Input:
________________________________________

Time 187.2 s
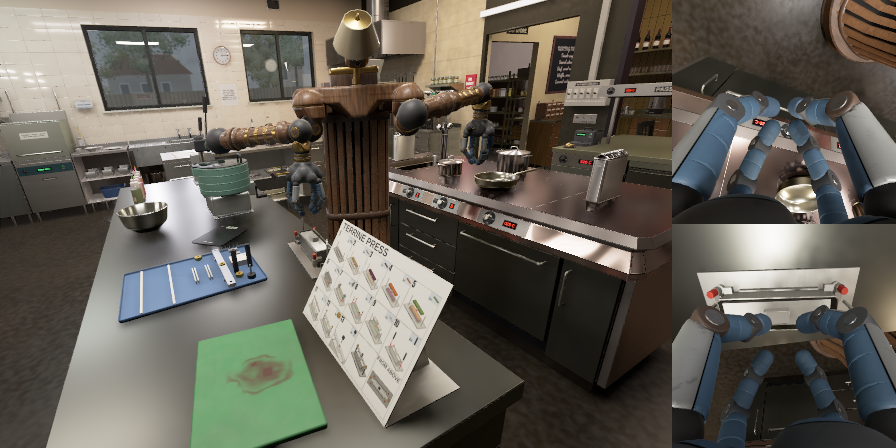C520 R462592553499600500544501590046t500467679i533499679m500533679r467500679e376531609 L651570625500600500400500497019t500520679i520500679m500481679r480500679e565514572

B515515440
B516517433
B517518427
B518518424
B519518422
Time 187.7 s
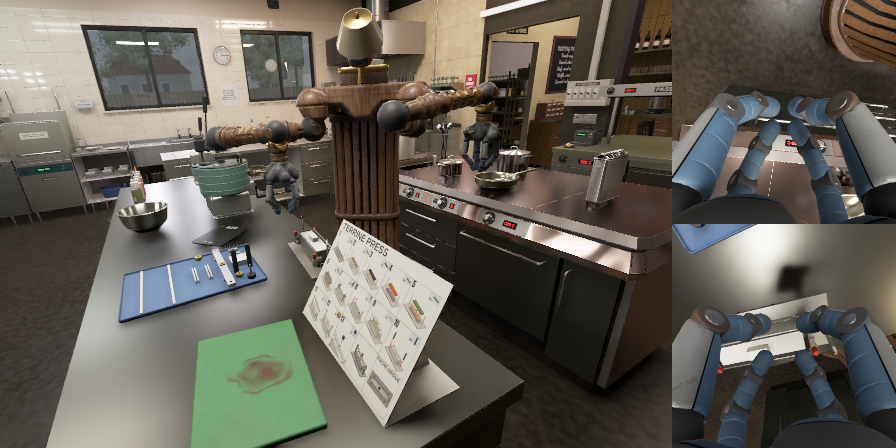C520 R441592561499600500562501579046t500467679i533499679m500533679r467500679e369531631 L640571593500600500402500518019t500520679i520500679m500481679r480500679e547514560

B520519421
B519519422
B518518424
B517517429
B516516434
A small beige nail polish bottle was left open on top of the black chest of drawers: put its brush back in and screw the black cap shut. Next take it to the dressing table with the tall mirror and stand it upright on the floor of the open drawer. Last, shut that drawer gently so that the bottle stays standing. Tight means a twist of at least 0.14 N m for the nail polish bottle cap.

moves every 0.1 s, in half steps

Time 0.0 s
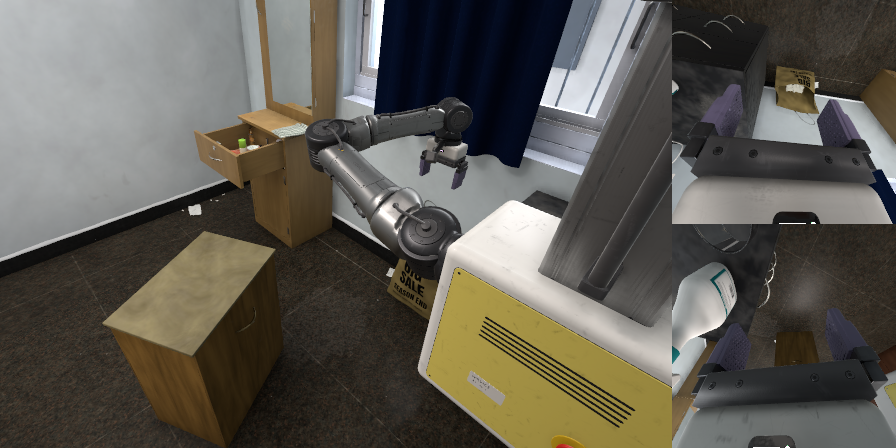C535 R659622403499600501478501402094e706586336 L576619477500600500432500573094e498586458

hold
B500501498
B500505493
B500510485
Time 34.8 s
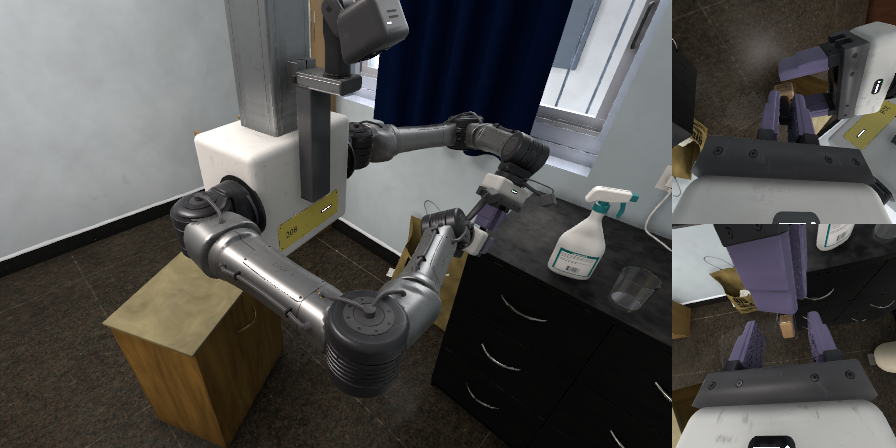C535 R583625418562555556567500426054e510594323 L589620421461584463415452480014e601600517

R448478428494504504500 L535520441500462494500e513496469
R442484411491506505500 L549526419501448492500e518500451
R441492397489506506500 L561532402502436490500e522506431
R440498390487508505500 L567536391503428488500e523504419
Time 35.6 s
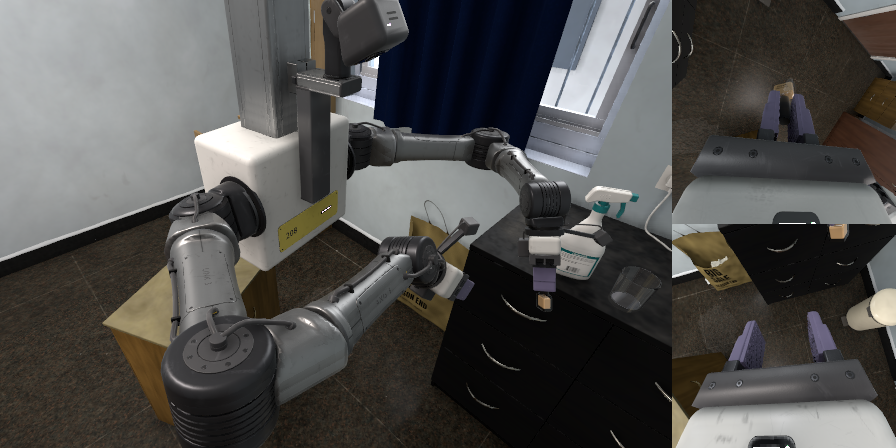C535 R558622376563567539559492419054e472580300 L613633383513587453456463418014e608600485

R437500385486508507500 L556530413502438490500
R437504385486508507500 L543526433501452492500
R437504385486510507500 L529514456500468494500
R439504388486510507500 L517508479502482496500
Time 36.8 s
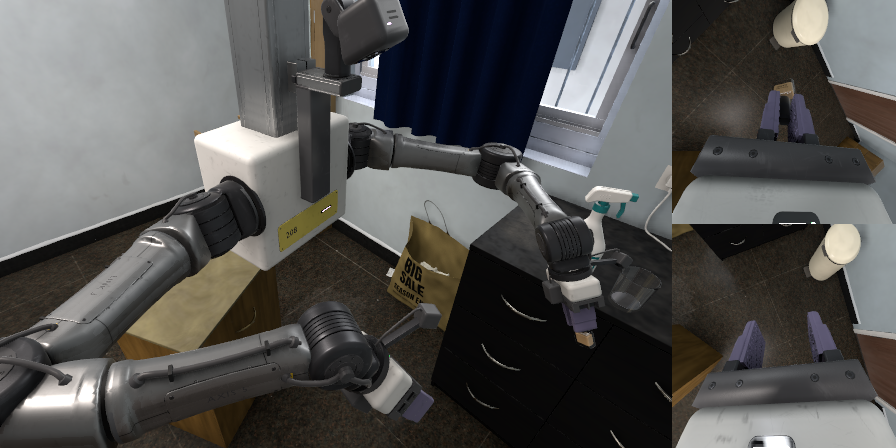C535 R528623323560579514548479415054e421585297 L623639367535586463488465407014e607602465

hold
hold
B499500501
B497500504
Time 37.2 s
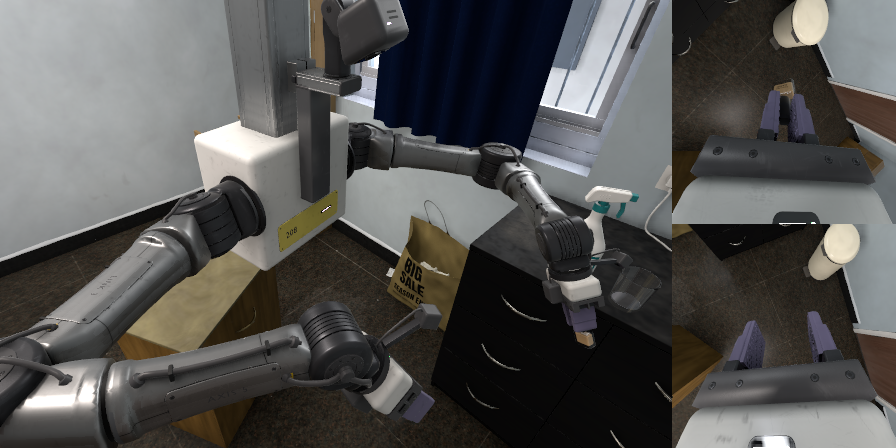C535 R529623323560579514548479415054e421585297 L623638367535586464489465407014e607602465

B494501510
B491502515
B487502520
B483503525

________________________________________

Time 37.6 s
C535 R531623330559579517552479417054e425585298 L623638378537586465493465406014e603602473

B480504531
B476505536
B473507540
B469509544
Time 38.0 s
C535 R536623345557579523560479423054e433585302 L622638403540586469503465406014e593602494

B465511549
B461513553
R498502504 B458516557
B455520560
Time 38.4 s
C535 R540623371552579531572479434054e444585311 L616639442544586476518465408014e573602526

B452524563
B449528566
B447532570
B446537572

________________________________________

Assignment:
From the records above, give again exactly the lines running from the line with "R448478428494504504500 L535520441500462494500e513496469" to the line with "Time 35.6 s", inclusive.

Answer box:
R448478428494504504500 L535520441500462494500e513496469
R442484411491506505500 L549526419501448492500e518500451
R441492397489506506500 L561532402502436490500e522506431
R440498390487508505500 L567536391503428488500e523504419
Time 35.6 s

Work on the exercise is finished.